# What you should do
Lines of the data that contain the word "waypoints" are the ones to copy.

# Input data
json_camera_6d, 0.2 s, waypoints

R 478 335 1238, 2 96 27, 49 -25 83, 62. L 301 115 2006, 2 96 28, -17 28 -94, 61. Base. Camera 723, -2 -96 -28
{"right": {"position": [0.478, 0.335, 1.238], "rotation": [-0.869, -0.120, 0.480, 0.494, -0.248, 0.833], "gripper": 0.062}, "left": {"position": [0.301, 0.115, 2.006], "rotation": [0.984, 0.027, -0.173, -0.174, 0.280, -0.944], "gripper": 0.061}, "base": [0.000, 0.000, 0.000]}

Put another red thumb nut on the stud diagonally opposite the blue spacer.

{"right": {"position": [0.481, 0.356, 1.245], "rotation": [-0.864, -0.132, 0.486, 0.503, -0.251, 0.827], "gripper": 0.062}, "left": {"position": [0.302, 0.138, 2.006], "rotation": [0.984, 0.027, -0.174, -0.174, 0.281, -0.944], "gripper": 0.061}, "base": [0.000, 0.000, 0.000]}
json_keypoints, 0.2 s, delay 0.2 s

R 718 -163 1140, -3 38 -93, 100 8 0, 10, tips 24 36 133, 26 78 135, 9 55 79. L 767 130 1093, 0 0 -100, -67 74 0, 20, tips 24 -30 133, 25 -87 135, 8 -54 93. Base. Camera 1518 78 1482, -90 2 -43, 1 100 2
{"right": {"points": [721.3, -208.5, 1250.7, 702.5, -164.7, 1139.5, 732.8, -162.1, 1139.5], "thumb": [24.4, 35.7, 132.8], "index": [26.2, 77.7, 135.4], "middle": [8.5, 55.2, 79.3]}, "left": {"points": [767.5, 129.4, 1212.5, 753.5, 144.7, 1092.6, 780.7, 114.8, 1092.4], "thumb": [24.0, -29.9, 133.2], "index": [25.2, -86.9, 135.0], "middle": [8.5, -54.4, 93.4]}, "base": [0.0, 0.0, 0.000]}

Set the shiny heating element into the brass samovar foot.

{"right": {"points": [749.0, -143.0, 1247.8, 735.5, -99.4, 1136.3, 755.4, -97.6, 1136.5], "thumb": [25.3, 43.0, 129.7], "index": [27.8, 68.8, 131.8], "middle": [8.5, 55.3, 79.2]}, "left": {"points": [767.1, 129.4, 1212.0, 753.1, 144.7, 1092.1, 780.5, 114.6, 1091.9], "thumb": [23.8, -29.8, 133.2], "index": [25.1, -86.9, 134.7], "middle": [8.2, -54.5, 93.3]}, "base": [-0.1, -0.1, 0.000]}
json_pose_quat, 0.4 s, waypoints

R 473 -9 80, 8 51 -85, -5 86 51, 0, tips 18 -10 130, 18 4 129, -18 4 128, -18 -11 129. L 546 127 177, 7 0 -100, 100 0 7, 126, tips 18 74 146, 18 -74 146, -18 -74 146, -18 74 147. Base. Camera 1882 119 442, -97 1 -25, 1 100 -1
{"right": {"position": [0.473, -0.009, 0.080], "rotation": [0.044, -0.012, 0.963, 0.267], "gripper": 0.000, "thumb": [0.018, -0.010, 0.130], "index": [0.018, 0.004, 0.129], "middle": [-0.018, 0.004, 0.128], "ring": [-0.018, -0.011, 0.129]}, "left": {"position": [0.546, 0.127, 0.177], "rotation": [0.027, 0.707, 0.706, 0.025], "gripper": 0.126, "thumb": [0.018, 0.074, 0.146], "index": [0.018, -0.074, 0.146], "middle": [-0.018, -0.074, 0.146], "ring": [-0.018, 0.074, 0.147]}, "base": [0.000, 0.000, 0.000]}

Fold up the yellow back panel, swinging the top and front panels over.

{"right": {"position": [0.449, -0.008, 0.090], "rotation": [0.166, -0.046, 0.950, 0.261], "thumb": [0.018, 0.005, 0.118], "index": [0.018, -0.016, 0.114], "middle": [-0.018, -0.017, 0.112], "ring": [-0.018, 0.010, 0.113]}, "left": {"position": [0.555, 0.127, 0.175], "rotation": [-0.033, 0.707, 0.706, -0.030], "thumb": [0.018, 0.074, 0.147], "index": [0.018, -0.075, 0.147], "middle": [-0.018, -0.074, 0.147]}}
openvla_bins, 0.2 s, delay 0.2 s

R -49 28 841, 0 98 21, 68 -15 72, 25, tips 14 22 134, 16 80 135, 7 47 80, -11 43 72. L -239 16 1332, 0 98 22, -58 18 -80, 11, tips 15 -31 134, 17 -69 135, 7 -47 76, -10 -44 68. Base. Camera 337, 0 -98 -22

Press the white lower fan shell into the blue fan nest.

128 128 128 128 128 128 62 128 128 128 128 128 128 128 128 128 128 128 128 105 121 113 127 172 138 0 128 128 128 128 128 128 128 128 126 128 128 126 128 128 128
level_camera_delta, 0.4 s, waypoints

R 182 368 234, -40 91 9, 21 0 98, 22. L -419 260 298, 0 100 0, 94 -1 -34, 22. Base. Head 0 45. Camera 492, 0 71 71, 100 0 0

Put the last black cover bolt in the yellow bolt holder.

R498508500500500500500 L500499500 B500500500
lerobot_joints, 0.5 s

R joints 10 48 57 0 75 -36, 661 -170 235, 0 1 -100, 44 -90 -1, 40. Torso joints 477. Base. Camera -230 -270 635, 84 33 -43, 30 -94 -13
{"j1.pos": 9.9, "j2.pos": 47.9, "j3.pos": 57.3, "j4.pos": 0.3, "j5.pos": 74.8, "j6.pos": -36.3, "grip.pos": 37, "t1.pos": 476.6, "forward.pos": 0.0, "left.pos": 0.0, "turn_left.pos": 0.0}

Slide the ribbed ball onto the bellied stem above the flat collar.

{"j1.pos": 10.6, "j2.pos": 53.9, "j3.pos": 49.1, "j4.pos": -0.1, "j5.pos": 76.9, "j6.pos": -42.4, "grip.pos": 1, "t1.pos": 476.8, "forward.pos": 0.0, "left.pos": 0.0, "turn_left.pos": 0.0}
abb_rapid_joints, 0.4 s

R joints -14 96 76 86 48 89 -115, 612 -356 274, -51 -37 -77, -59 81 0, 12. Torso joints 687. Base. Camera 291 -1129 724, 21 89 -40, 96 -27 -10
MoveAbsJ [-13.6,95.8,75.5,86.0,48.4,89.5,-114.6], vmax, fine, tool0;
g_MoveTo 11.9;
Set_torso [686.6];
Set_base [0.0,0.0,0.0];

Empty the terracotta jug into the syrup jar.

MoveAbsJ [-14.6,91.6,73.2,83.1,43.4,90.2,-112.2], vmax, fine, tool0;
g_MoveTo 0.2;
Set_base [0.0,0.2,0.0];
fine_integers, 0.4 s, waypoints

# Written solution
json_camera_6d, 0.2 s, waypoints
json_pose_quat, 0.4 s, waypoints
level_camera_delta, 0.4 s, waypoints
fine_integers, 0.4 s, waypoints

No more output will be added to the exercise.